L'avventura
dell'Italia ai Mondiali è scandita da teleracconti epici al cubo,
tipo l'Odissea, l'Eneide e l'Anabasi tutte insieme, poi, ogni tanto,
lo spot: Antò, fa caldo. Un caldo terribile, micidiale, assassino,
insuperabile. E giù microprevisioni del tempo e percentuali di
umidità. Come se quegli altri non giocassero alla stessa ora, nello
stesso campo. Che c'entra, gli altri “ci sono abituati”. Noi
italiani invece, come noto, siamo posizionati a un tiro di schioppo
dal circolo polare artico. Una inviata di RaiSport deve aver preso un
colpo di sole, perché ha annuniato: oggi gli azzurri si sono
allenati col fresco, c'era nuvolo, però contro “la” Costa Rica
farà caldo. Antò, inteso come Cassano, salvali tu. Intanto, era un
po' che mi scervellavo ascoltando la modesta sigletta di Mina: io
questa roba l'ho già sentita. Alla fine, eureka: non un plagio, ma
certo generosa ispirazione da un'altra sigla, quella del film “Gambe
d'oro (1958), di Turi Vasile, con Totò, Memmo Carotenuto, Rossella
Como e Elsa Merlini (musiche del grande Lelio Luttazzi).
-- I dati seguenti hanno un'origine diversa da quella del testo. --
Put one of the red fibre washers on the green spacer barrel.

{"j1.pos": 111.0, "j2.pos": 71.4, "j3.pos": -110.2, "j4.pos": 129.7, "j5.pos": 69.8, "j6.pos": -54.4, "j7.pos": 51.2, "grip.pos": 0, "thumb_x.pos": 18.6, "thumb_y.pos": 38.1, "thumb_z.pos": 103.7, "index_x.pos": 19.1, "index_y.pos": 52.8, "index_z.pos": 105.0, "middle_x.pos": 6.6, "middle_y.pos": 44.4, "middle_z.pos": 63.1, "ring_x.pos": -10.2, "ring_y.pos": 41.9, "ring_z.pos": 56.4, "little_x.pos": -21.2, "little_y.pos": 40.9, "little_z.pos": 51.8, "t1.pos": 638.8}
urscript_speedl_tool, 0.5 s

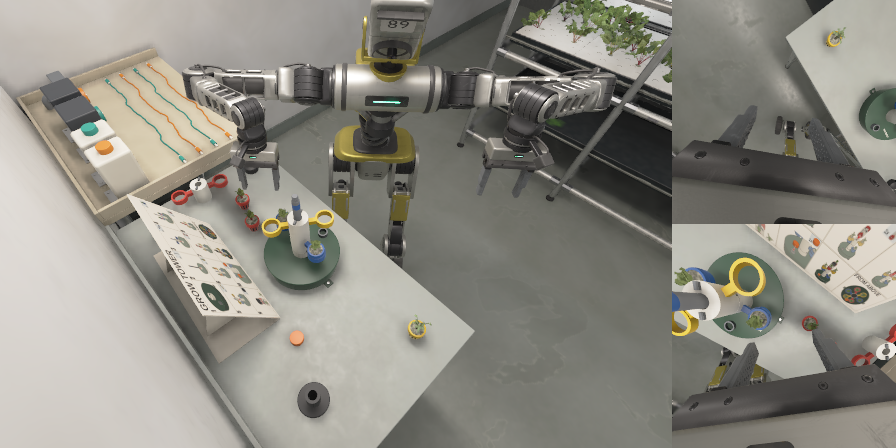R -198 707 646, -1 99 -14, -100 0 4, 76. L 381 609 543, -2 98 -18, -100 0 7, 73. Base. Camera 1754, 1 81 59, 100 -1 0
Solo che
quell'indimenticabile tema, “Uno-due-tre... io passo a te tu passi
a me... scarta, tira gol... questo è il fascino del futbòl”, era
infinitamente più fresco, frizzante, spiritoso. Dannazione, perché
sulle nostre televisioni è tutto un tragediare, un prendersi sul
serio, specialmente quando si scherza?